The Upside-Down World of Negative Interest Rates

Below-zero rates risky, N.Y. Fed says
Photograph by Zachary Scott

Imagine a world of negative interest rates. Instead of paying you interest on deposits, your bank would charge you for storing cash in its vault. Instead of waiting until the last minute to pay your bills, you would pay them as quickly as possible in order to reduce the cash in your checking account. People would keep cash at home instead of in the bank. For the sake of convenience, they would clamor for denominations bigger than the $100 bill.

The source of these Alice in Wonderland scenarios is an Aug. 29 research note from the Federal Reserve Bank of New York called “If Interest Rates Go Negative … Or, Be Careful What You Wish For,” by economists Kenneth Garbade and Jamie McAndrews.

Garbade and McAndrews wrote the note in response to proposals for the Federal Reserve to impose negative interest rates on banks, proposals aimed at compelling banks to lend money instead of hoarding it in their reserve accounts at the Fed. Currently, the Fed pays banks 0.25 percent annually on their excess reserves. Princeton University economist Alan Blinder, among others, has proposed flipping that around and charging banks 0.25 percent on their reserves. That would be a negative interest rate.

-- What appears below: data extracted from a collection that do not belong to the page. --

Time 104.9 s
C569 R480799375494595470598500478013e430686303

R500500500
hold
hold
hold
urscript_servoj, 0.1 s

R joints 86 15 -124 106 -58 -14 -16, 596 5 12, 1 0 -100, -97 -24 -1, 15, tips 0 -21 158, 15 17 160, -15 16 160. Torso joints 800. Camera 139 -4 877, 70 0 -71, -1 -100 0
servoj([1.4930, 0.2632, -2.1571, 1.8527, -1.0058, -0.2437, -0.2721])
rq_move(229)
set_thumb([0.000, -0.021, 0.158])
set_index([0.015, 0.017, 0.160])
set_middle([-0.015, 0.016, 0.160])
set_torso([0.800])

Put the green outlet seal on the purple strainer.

In their research note, the New York Fed economists take no position on Blinder’s idea. They don’t even directly address it, choosing instead to study the possible effects of an interest rate below negative 0.5 percent, which would obviously be more distortional than Blinder’s quarter-point proposal. Still, they make it clear that negative rates would shake up the financial system in ways that may not be immediately obvious. Under “significantly negative” rates, they say:

—”The largest denomination bill available today is the $100 bill. It would take ten thousand such bills to make $1 million. Ten thousand bills take up a lot of space, are costly to transport, and present significant security problems.”

—Special-purpose banks would spring up, holding nothing but cash “in a very large vault.”

—”A taxpayer might choose to make large excess payments on her quarterly estimated federal income tax filings, with the idea of recovering the excess payments the following April.”

—”A credit card holder might choose to make a large advance payment and then run down his balance with subsequent expenditures, reversing the usual practice of making purchases first and payments later.”

—”I might even go to my bank and withdraw funds in the form of a certified check made payable to myself, and then put that check in a drawer.”

—”People receiving payments will prefer checks (which can be held back from collection) to electronic transfers.”

Blinder, reached by phone on his way to the Jackson Hole, Wyo., monetary policy conference, says the New York Fed paper is irrelevant to his proposal because it considers a more extreme action. “They’re talking about far more drastic scenarios than anyone I’ve heard of is contemplating,” he says.